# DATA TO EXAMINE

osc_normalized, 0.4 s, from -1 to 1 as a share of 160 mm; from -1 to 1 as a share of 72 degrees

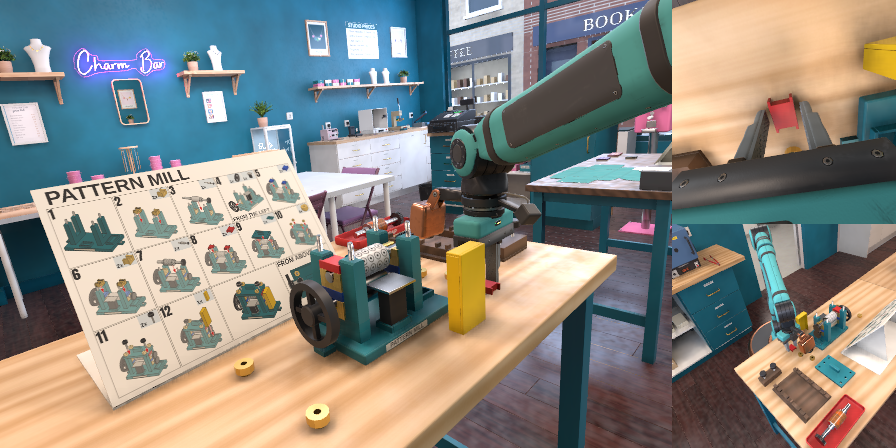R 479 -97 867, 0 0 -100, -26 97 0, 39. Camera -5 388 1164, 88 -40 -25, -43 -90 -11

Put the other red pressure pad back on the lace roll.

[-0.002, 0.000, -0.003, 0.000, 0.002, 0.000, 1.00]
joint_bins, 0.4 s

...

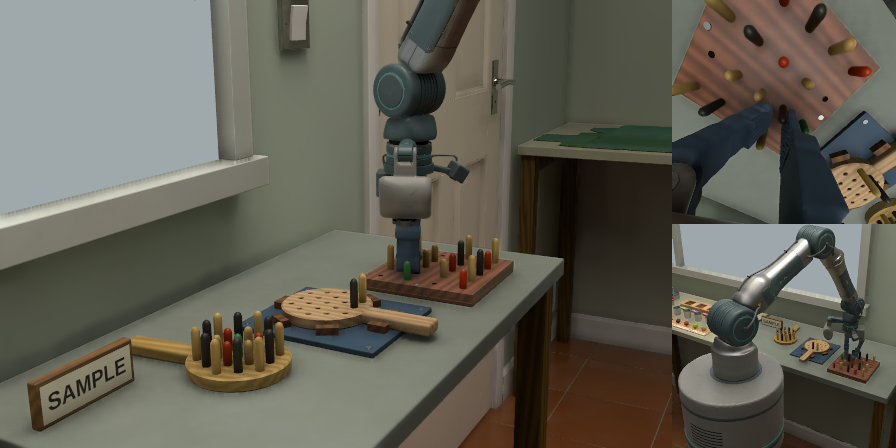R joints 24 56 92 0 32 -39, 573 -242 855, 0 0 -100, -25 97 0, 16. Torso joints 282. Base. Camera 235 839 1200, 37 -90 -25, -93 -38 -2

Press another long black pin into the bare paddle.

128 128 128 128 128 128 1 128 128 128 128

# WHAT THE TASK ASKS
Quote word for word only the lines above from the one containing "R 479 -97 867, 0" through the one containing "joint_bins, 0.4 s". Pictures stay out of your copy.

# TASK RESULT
R 479 -97 867, 0 0 -100, -26 97 0, 39. Camera -5 388 1164, 88 -40 -25, -43 -90 -11

Put the other red pressure pad back on the lace roll.

[-0.002, 0.000, -0.003, 0.000, 0.002, 0.000, 1.00]
joint_bins, 0.4 s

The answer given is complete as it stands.